I began praying constantly, pleading for salvation for Madonna and me. But nothing was like praying at Aunt C’s, the only place I felt safe, shrouded in the mosquito netting of her worship and the soothing sounds of Enya’s Watermark.

Madonna told The New York Times in 1989 that Like a Prayer “is the song of a passionate young girl so in love with God that it is almost as though He were the male figure in her life. From around 6 to 12 years old, I had the same feelings. I really wanted to be a nun.”

For years I prayed, right until my 10th birthday when my mother filed for divorce and told me that no, Madonna didn’t worship the devil, and that she never had. She reinstated MTV in our household and I was relieved, but angry. I’d been lied to and I didn’t know why.

Something in the “Like a Prayer” video had triggered my father. The video is ripe with religious symbolism—most of which I couldn’t understand because I’d never been to church—but it also deals with race. Madonna originally wanted the video to feature a mixed-race couple under attack by the Ku Klux Klan; she ended up using a storyline about the assault of a white woman and a black man who is subsequently, and wrongfully, imprisoned.

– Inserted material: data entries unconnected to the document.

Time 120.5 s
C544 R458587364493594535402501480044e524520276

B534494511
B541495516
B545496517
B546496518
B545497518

In The Billboard Book of Number One Hits author Fred Bronson quotes Madonna saying: “This story of a girl who was madly in love with a black man, set in the South, with this forbidden interracial love affair. And the guy she’s in love with sings in a choir. So she’s obsessed with him and goes to the church all the time. And then it turned into a bigger story, which was about racism and bigotry.”

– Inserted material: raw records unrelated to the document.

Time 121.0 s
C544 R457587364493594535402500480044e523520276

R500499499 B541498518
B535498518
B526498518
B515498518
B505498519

I wouldn’t have called my father racist back then, yet I recognized that whatever messages he’d received from “Like a Prayer” he had determined to be harmful for me. I also knew that the world was changing for women, and Madonna was accelerating that change while constantly testing the boundaries of tradition and acceptability, too. The Vatican condemned the video. Conservative Christian groups called for her downfall. Pepsi yanked the song from a commercial.

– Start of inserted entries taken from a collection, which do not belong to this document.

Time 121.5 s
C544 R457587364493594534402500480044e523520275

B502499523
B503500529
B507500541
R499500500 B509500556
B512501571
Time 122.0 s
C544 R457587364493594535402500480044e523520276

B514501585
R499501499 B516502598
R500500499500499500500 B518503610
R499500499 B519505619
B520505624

My father was himself no saint, but it would take many more years for me to understand why Madonna’s boldness unnerved him. Society lets men be provocative and wild, but calls the same behavior controversial when it comes from Madonna or Aunt C. First we’ll be defying our fathers; next we’ll be dating black men!

As a kid, I knew Madonna was important, but I didn’t understand quite how. I didn’t know that my father wanted me meek and conventional, either. But Madonna scared men and these religious groups because her defiance—and her popularity—threatened their power. Sadly, a big part of being a woman is shirking what men—white men, in particular—have prescribed for us and what they’re always attempting to preserve.

The last time I prayed, my father really was dying. By then, he’d softened his stance on the world. I take credit for that. We lived together during my teenage years and managed to bridge a gulf most fathers and daughters never can. I wasn’t meek or conventional then, and I never would be. I’d gotten off my knees long ago. And I’ve never looked back.